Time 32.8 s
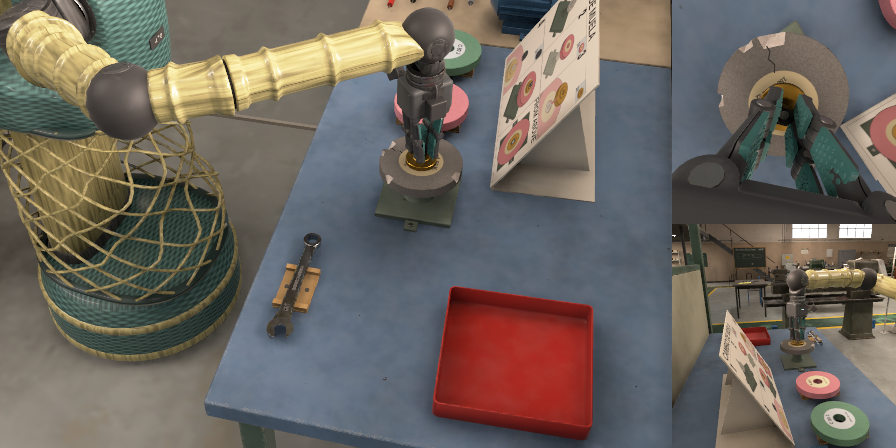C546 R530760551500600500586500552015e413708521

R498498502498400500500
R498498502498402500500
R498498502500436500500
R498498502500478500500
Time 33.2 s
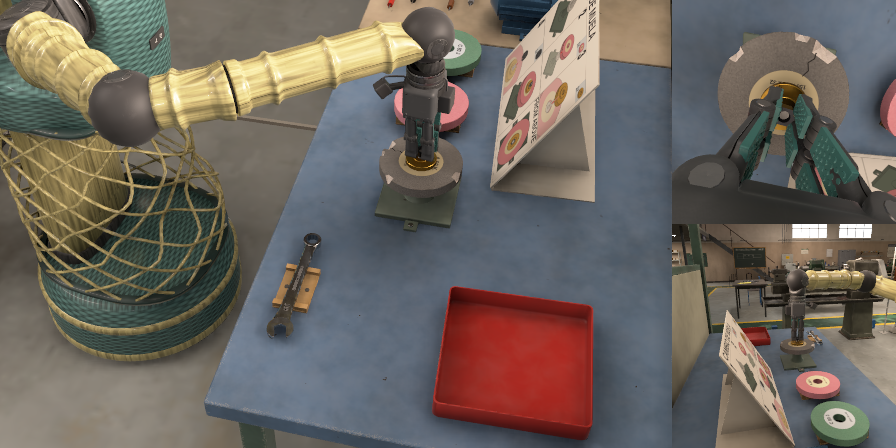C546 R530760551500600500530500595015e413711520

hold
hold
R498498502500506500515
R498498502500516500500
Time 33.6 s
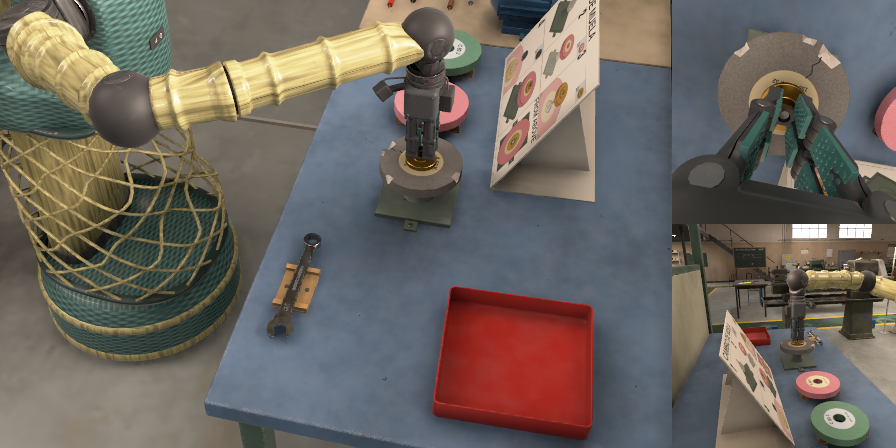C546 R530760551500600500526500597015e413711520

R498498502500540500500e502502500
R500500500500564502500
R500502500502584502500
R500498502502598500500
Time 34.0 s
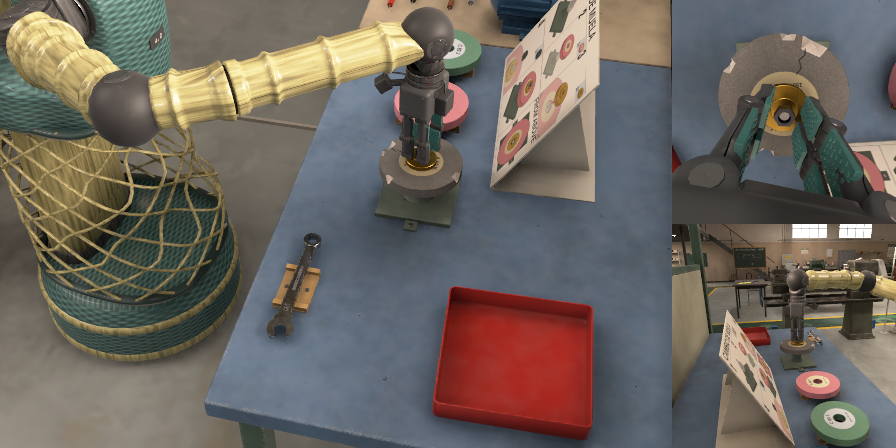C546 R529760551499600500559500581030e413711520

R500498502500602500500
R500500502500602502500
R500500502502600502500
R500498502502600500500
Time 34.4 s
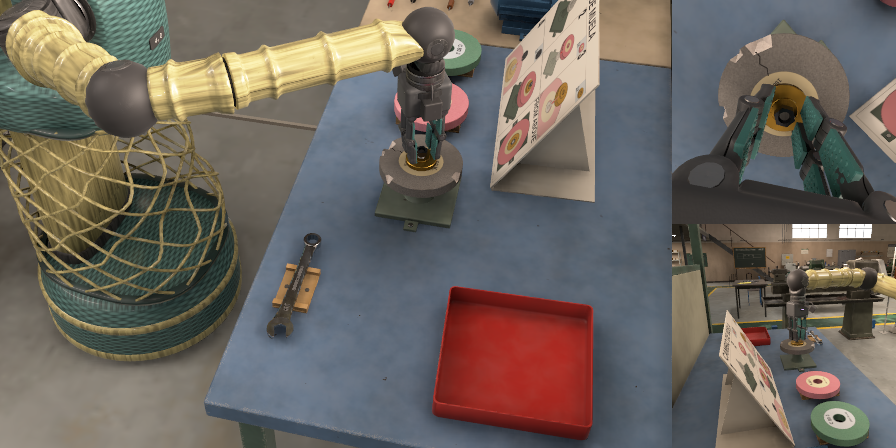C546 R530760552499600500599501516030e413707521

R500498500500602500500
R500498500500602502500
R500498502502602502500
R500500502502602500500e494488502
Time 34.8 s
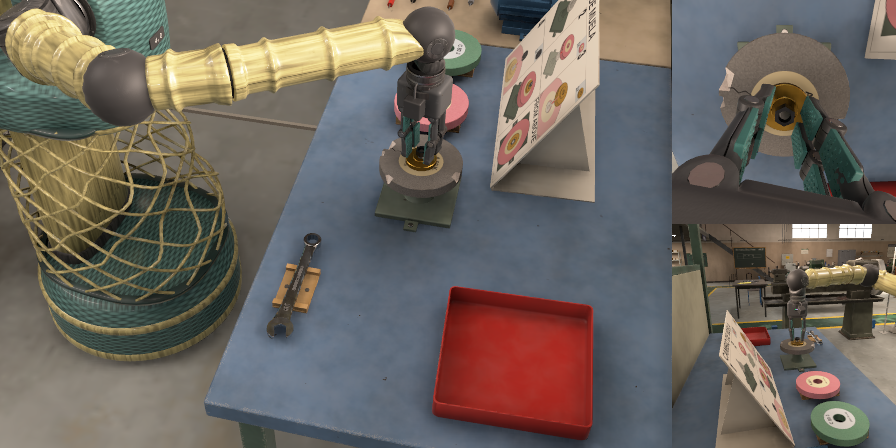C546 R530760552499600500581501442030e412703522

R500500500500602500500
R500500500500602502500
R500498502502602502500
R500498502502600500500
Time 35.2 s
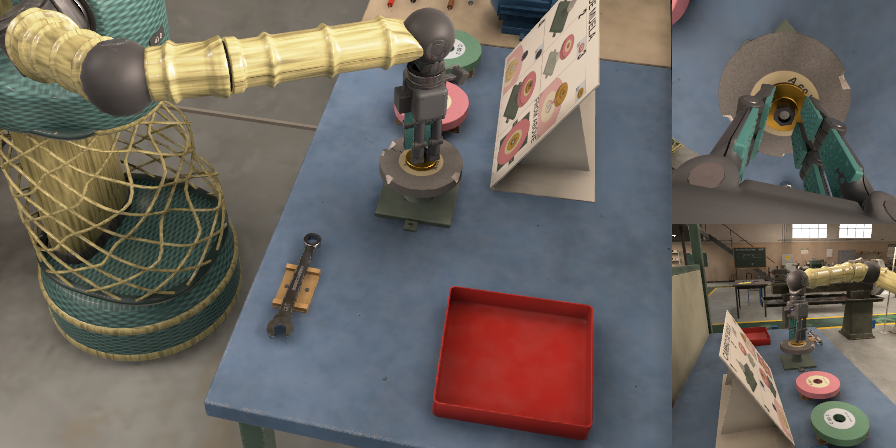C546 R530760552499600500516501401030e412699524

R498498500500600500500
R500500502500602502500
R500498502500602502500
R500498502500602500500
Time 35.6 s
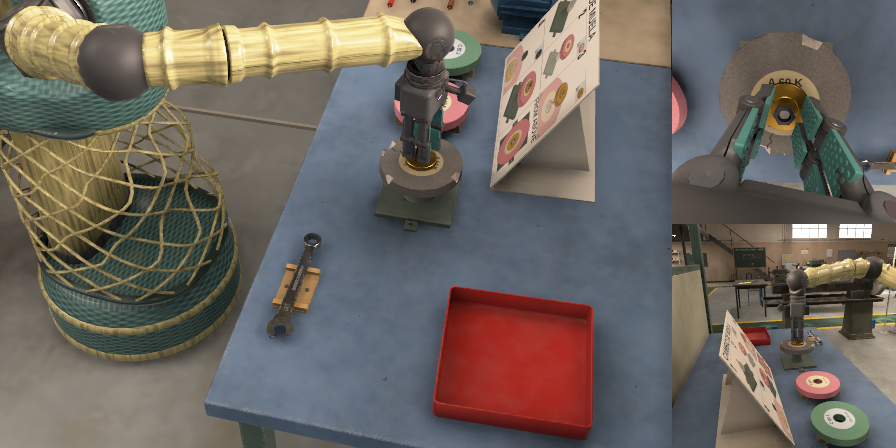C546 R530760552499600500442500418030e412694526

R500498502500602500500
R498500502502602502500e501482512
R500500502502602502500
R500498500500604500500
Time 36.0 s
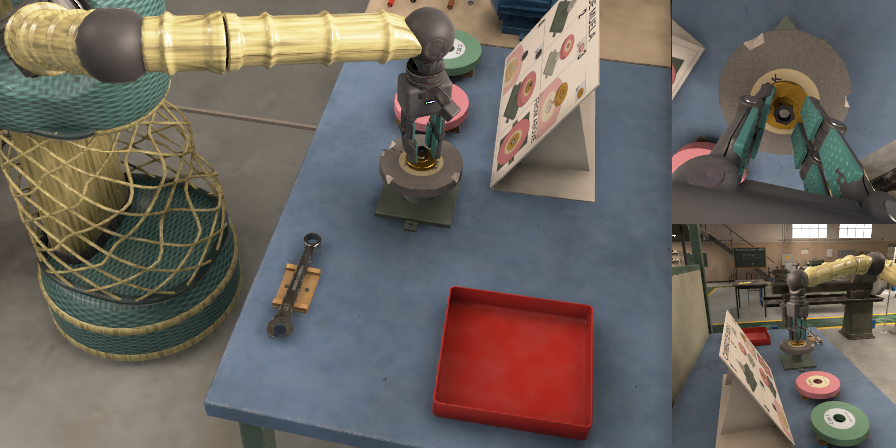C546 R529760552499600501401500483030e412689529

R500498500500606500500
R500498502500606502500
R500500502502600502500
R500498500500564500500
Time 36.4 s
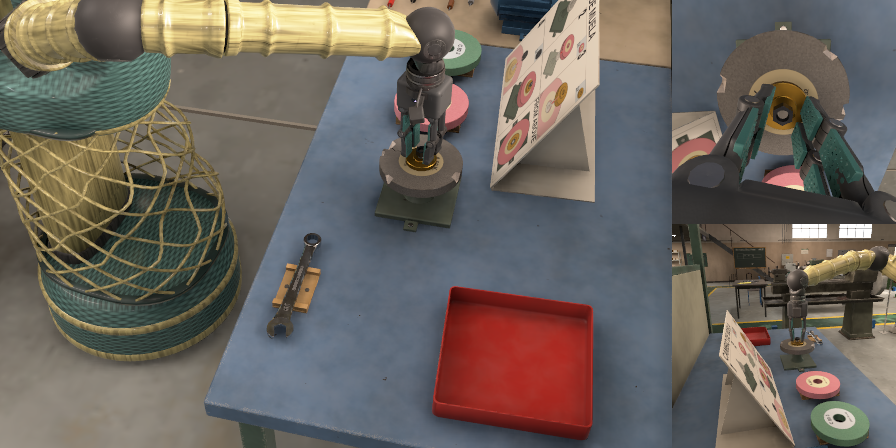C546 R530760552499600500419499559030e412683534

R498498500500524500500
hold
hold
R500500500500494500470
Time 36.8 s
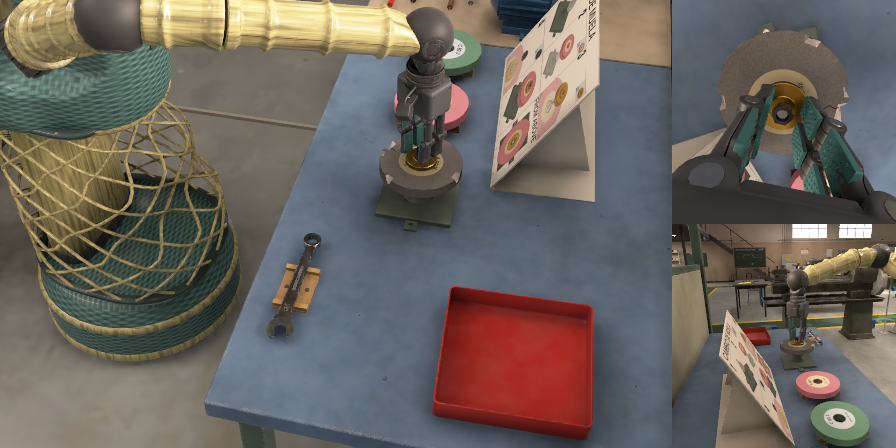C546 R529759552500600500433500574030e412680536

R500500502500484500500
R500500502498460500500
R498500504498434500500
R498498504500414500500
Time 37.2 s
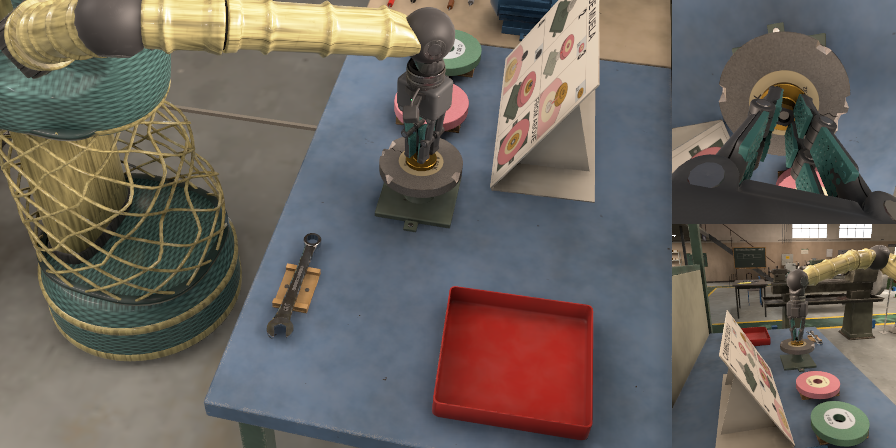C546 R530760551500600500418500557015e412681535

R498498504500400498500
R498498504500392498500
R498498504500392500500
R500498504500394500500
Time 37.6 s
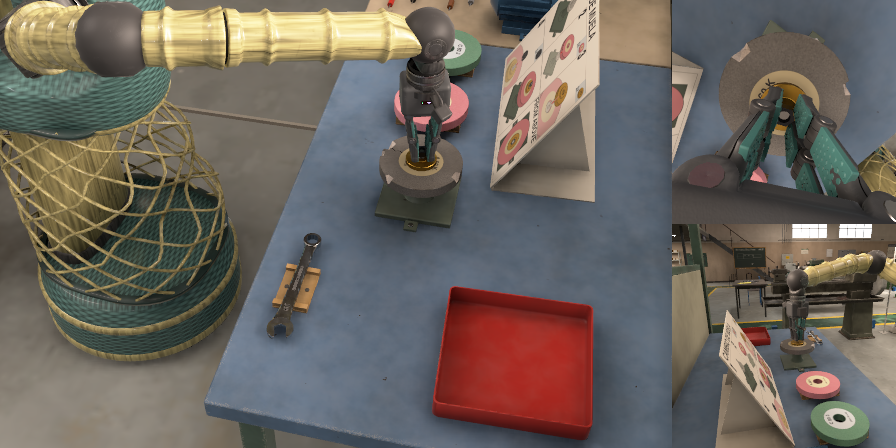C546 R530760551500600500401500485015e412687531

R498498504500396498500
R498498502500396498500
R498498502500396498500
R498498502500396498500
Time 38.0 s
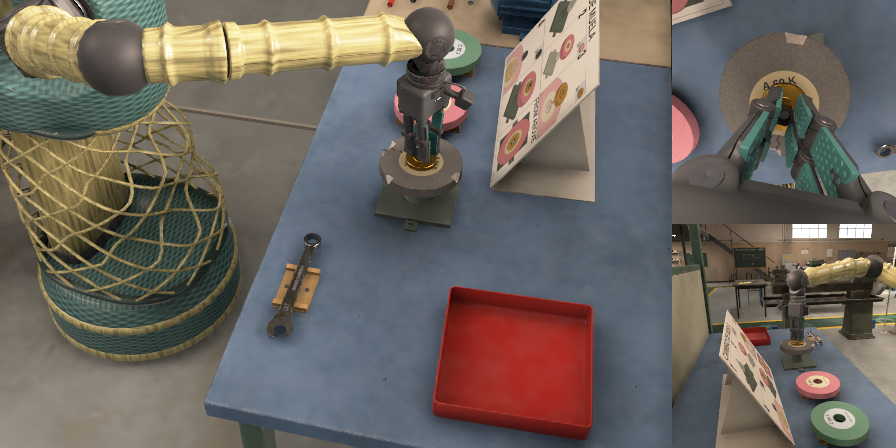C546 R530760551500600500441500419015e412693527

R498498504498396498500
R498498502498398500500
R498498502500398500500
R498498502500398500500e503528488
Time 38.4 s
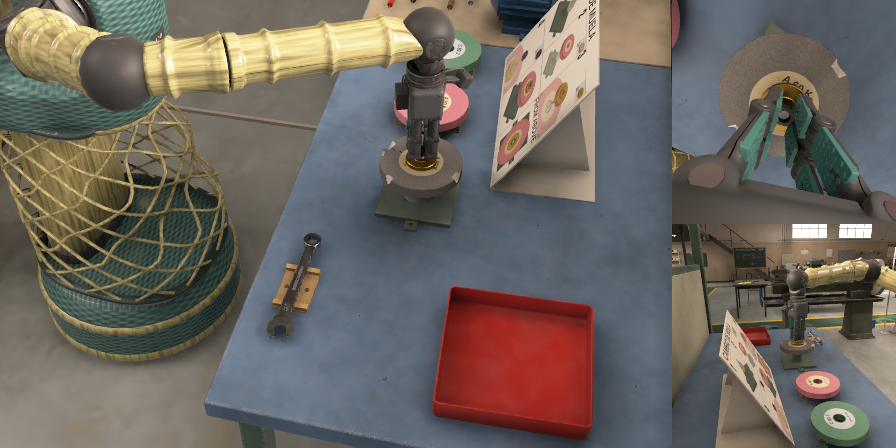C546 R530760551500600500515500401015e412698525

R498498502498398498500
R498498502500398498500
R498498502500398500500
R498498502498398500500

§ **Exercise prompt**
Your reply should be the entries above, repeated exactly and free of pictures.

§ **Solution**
Time 32.8 s
C546 R530760551500600500586500552015e413708521

R498498502498400500500
R498498502498402500500
R498498502500436500500
R498498502500478500500
Time 33.2 s
C546 R530760551500600500530500595015e413711520

hold
hold
R498498502500506500515
R498498502500516500500
Time 33.6 s
C546 R530760551500600500526500597015e413711520

R498498502500540500500e502502500
R500500500500564502500
R500502500502584502500
R500498502502598500500
Time 34.0 s
C546 R529760551499600500559500581030e413711520

R500498502500602500500
R500500502500602502500
R500500502502600502500
R500498502502600500500
Time 34.4 s
C546 R530760552499600500599501516030e413707521

R500498500500602500500
R500498500500602502500
R500498502502602502500
R500500502502602500500e494488502
Time 34.8 s
C546 R530760552499600500581501442030e412703522

R500500500500602500500
R500500500500602502500
R500498502502602502500
R500498502502600500500
Time 35.2 s
C546 R530760552499600500516501401030e412699524

R498498500500600500500
R500500502500602502500
R500498502500602502500
R500498502500602500500
Time 35.6 s
C546 R530760552499600500442500418030e412694526

R500498502500602500500
R498500502502602502500e501482512
R500500502502602502500
R500498500500604500500
Time 36.0 s
C546 R529760552499600501401500483030e412689529

R500498500500606500500
R500498502500606502500
R500500502502600502500
R500498500500564500500
Time 36.4 s
C546 R530760552499600500419499559030e412683534

R498498500500524500500
hold
hold
R500500500500494500470
Time 36.8 s
C546 R529759552500600500433500574030e412680536

R500500502500484500500
R500500502498460500500
R498500504498434500500
R498498504500414500500
Time 37.2 s
C546 R530760551500600500418500557015e412681535

R498498504500400498500
R498498504500392498500
R498498504500392500500
R500498504500394500500
Time 37.6 s
C546 R530760551500600500401500485015e412687531

R498498504500396498500
R498498502500396498500
R498498502500396498500
R498498502500396498500
Time 38.0 s
C546 R530760551500600500441500419015e412693527

R498498504498396498500
R498498502498398500500
R498498502500398500500
R498498502500398500500e503528488
Time 38.4 s
C546 R530760551500600500515500401015e412698525

R498498502498398498500
R498498502500398498500
R498498502500398500500
R498498502498398500500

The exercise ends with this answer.